Por Alex Vigueras ss.cc. Superior Provincial
Uno de los problemas importantes que tenemos en la Iglesia es que seguimos tratando al laicado como niños. Como niños que solo tienen que aprender de los sacerdotes y de la jerarquía, como niños que tienen que dejarse conducir ciegamente. Como niños que no saben lo que es bueno o malo y, por eso, tenemos que decírselo una y otra vez. He escuchado muchas veces este reclamo del laicado: “no nos tratan como adultos”.
Esto es un síntoma de una Iglesia que quiere continuar situándose en el mundo como en época de Cristiandad, cuando la fe era el sustrato de la cultura, cuando la autoridad de la Iglesia era incuestionable, cuando la jerarquía tenía la última palabra. Pero los tiempo han cambiado, y hemos aprendido de la modernidad el valor que tiene cada persona humana, la dignidad de su razón, su capacidad de discernimiento.

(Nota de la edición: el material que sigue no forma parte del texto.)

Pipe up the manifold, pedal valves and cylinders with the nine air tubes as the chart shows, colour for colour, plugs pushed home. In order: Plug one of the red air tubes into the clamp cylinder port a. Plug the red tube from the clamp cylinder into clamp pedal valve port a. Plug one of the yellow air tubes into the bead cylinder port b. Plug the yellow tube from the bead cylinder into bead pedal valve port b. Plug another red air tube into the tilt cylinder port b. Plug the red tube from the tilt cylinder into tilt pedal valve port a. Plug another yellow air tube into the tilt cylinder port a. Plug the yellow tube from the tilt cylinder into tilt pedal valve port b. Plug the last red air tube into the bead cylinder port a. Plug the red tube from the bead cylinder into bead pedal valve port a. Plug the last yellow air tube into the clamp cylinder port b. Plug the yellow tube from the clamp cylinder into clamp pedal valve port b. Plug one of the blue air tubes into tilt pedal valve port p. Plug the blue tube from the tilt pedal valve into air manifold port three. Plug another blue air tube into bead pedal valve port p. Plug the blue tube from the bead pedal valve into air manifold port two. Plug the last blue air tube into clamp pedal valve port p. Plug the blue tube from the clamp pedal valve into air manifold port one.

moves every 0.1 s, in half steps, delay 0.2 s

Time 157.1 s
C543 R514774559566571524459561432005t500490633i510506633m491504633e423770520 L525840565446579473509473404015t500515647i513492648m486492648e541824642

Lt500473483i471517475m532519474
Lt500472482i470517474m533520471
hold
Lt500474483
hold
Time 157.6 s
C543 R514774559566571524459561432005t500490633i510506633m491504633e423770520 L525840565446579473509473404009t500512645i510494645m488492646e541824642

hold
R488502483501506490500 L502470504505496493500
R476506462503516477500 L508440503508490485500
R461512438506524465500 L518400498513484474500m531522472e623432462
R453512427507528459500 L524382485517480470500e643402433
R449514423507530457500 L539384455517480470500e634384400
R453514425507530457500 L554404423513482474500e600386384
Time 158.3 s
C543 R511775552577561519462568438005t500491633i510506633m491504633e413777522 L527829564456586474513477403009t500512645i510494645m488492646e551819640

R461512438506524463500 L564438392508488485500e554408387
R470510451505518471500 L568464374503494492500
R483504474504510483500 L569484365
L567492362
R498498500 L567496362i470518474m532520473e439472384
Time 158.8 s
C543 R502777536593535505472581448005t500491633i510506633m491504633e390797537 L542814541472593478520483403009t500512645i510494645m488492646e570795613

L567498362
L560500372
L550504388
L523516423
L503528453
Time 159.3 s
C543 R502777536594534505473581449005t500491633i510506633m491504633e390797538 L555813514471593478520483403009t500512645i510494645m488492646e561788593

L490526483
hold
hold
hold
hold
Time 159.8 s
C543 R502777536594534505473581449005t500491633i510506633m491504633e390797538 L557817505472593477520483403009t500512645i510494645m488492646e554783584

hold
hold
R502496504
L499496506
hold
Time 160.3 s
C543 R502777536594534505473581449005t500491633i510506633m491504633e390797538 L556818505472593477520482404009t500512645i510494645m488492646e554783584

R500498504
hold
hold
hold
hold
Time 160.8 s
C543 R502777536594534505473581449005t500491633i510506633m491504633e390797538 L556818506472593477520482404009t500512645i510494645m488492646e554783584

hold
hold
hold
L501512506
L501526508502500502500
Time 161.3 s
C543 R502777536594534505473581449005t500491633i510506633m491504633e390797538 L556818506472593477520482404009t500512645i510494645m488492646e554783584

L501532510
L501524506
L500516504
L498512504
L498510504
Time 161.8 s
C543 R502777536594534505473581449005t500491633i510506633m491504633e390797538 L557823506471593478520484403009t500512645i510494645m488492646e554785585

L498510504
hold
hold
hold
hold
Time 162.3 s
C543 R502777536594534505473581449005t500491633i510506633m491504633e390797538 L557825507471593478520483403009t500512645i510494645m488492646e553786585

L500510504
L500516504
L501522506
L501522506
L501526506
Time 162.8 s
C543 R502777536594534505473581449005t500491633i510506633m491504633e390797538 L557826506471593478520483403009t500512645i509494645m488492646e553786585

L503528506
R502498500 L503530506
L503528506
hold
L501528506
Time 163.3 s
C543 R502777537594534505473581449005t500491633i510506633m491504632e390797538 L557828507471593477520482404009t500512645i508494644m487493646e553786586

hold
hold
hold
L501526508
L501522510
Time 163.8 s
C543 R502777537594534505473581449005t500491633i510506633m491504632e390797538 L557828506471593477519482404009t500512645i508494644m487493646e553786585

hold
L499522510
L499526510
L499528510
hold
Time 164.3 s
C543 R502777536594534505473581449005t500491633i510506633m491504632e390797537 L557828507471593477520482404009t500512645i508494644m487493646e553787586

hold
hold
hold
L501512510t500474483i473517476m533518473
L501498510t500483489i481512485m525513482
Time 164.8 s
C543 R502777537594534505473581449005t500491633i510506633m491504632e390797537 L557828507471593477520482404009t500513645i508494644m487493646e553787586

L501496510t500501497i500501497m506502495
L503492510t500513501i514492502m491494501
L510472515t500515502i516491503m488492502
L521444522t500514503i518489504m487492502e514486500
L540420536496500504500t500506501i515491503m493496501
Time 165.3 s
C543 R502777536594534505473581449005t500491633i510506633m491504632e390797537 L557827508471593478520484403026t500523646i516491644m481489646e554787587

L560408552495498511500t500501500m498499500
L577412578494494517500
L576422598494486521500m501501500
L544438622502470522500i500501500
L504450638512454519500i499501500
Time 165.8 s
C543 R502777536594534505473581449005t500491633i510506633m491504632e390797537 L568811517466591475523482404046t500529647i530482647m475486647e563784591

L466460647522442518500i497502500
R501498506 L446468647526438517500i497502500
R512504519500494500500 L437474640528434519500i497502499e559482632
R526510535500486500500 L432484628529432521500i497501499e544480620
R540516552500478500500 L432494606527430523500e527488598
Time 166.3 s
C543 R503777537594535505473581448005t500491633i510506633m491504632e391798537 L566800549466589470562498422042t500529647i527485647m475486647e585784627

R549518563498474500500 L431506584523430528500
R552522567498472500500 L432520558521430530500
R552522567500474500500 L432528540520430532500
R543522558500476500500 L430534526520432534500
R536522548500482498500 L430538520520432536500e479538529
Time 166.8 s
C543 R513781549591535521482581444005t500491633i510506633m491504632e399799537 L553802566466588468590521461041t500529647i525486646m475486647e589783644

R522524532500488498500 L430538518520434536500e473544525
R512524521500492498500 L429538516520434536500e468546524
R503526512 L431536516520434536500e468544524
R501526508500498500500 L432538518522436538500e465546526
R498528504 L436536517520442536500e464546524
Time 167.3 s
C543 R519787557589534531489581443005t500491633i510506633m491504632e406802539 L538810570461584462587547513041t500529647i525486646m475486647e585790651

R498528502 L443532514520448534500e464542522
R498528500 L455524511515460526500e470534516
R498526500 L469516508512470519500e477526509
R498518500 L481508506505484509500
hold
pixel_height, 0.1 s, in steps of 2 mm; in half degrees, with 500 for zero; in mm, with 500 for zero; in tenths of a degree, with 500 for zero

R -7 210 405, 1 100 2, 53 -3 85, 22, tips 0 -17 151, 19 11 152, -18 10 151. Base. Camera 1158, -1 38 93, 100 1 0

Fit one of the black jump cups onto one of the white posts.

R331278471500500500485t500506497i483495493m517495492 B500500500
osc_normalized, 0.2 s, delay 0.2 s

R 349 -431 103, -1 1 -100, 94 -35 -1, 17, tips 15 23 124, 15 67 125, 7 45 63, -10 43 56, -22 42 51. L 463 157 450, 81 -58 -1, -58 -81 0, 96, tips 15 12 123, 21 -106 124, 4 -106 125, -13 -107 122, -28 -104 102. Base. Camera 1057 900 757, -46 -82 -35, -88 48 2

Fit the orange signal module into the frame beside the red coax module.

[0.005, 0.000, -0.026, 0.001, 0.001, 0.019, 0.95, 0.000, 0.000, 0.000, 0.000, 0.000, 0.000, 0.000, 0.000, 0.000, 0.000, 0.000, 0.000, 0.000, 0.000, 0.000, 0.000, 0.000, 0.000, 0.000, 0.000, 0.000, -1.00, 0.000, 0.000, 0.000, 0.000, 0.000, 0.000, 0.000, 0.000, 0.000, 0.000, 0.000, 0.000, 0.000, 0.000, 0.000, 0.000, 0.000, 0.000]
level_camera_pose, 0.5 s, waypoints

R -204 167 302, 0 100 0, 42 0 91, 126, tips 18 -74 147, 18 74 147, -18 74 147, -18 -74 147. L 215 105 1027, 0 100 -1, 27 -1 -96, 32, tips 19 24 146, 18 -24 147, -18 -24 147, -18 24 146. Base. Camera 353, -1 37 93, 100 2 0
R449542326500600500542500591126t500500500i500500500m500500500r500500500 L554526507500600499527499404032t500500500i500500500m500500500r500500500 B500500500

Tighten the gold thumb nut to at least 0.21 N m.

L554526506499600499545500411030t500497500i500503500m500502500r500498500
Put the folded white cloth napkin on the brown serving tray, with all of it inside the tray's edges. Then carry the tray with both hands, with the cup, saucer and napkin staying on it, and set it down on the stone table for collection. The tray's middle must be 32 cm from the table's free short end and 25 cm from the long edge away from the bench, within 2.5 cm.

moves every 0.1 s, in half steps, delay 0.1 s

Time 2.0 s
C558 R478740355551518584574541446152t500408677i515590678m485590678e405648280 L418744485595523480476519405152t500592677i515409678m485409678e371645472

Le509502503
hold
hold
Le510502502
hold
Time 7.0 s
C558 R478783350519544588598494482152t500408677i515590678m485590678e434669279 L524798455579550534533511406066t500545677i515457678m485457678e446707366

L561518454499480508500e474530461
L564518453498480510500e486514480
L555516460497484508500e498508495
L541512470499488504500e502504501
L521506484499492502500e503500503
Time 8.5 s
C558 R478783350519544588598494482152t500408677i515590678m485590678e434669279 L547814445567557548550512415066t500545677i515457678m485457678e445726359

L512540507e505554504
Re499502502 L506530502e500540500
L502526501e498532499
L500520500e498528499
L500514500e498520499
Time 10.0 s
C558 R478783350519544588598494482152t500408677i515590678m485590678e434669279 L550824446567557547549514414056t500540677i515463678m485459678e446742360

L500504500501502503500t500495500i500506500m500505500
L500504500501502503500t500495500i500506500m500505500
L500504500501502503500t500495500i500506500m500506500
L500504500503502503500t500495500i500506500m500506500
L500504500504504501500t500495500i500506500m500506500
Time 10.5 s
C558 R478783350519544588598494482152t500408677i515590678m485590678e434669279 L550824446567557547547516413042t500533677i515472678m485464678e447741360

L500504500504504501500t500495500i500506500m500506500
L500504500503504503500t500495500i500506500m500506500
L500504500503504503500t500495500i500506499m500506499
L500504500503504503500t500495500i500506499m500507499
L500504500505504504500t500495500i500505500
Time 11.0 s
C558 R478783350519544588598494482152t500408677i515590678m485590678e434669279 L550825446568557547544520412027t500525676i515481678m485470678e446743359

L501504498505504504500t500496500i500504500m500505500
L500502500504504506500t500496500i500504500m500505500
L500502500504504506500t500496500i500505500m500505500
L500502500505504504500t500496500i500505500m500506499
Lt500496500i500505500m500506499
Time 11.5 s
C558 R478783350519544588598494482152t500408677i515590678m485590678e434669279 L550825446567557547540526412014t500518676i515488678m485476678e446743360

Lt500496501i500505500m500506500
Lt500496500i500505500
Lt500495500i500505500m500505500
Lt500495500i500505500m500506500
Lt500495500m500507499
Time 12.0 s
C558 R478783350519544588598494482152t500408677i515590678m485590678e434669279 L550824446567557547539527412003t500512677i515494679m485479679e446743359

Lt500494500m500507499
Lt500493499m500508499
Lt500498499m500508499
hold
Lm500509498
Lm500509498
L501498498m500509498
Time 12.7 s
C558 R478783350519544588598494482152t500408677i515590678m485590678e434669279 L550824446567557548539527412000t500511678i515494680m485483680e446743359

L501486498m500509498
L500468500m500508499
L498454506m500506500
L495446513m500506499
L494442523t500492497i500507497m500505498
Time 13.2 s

Pareciera que en la Iglesia basta con tener claros los principios generales. La tarea parece simple: aplicar esos principios generales a cada situación. Según esta manera de pensar, el cristiano tendría claridad de cómo debe actuar en el mundo. Pero la vida es mucho más compleja, las situaciones personales son de una originalidad que abisma y fascina. Es por ello que la concreción vital de esos principios generales en los que creemos pasa siempre por el discernimiento personal.
Es por ello que urge formar al cristiano en la capacidad de discernir: con madurez, a partir de los principios evangélicos, considerando el bien común, con libertad. Creo en un laicado cuya vocación no es solo ser ovejas, sino también pastoras y pastores, aunque no lo sean ministerialmente.
Tratar a los laicos como niños… eso es lo que ha hecho el cardenal Medina con Carolina Goic en la carta publicada en El Mercurio de este lunes. Tengo la convicción de que no es ese el estilo de la Iglesia que nos invita a vivir el papa Francisco.